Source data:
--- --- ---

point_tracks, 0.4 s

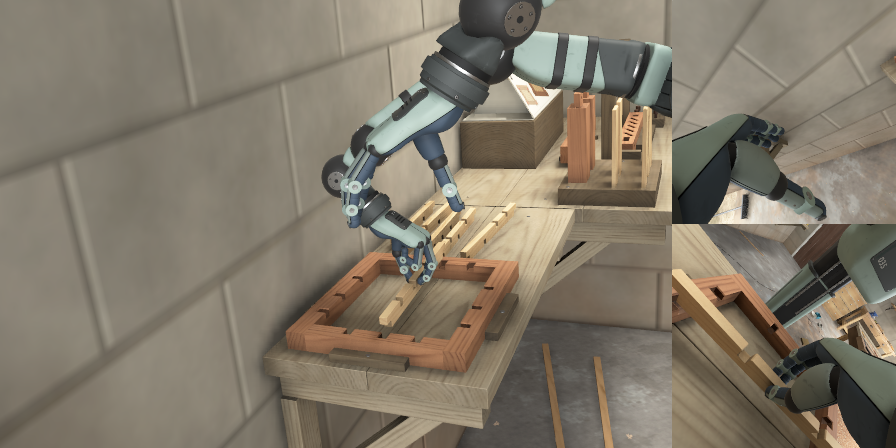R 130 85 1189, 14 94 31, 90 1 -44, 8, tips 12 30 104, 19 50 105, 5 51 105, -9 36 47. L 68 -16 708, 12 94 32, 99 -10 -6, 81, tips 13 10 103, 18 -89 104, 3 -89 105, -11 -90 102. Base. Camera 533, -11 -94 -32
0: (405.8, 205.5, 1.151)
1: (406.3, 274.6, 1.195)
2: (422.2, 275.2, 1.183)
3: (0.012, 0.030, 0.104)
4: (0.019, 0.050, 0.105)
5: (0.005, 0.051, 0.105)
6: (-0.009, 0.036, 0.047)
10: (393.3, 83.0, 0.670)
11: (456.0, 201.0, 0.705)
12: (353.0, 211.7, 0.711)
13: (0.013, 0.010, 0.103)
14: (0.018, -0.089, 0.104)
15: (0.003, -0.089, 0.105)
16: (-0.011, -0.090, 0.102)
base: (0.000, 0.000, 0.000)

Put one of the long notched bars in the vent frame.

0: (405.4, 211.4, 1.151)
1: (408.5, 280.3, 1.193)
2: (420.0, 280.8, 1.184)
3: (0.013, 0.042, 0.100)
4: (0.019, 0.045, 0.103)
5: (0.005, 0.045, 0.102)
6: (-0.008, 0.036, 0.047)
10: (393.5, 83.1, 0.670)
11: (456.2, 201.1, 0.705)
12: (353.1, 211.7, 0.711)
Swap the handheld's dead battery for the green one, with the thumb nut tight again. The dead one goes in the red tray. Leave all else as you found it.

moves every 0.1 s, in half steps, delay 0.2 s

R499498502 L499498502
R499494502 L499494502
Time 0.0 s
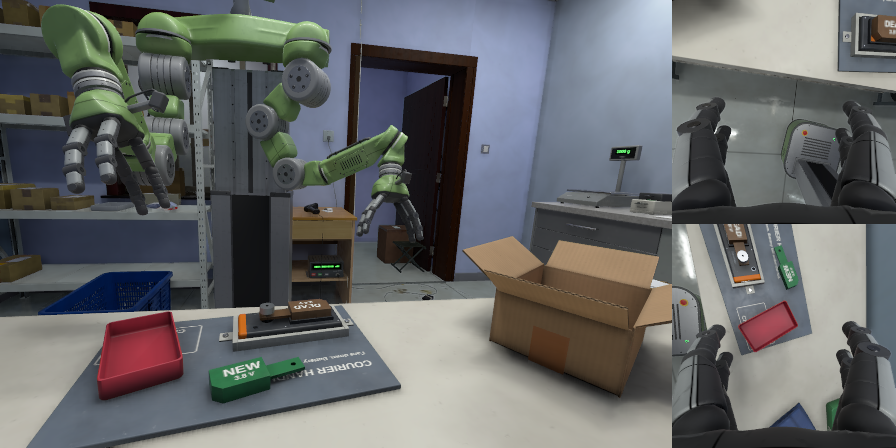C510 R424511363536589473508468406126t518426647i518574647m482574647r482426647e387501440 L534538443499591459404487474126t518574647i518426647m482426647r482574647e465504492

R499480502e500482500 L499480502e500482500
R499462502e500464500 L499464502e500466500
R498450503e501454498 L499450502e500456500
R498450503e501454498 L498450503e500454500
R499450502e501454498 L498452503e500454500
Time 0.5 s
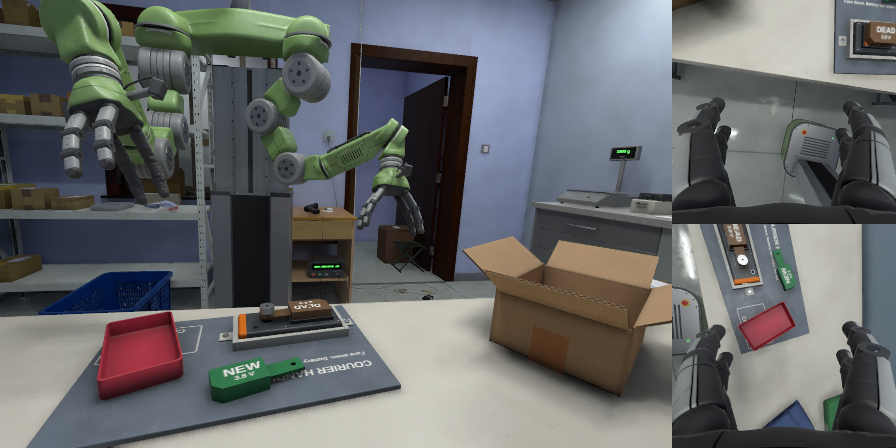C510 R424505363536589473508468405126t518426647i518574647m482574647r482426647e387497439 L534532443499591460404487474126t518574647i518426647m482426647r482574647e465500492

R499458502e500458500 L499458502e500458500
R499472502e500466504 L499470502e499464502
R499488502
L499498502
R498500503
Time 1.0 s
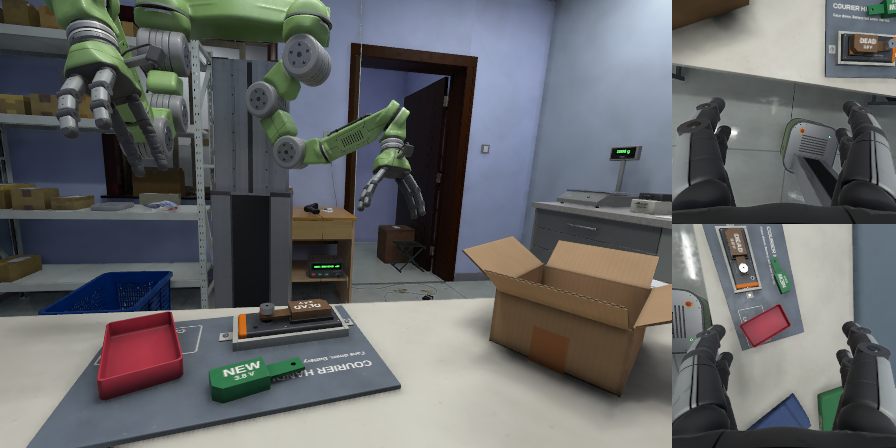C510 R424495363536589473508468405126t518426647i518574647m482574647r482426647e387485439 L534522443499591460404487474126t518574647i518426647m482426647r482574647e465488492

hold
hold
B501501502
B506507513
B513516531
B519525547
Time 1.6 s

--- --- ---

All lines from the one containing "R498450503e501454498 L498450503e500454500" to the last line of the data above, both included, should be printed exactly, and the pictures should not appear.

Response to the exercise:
R498450503e501454498 L498450503e500454500
R499450502e501454498 L498452503e500454500
Time 0.5 s
C510 R424505363536589473508468405126t518426647i518574647m482574647r482426647e387497439 L534532443499591460404487474126t518574647i518426647m482426647r482574647e465500492

R499458502e500458500 L499458502e500458500
R499472502e500466504 L499470502e499464502
R499488502
L499498502
R498500503
Time 1.0 s
C510 R424495363536589473508468405126t518426647i518574647m482574647r482426647e387485439 L534522443499591460404487474126t518574647i518426647m482426647r482574647e465488492

hold
hold
B501501502
B506507513
B513516531
B519525547
Time 1.6 s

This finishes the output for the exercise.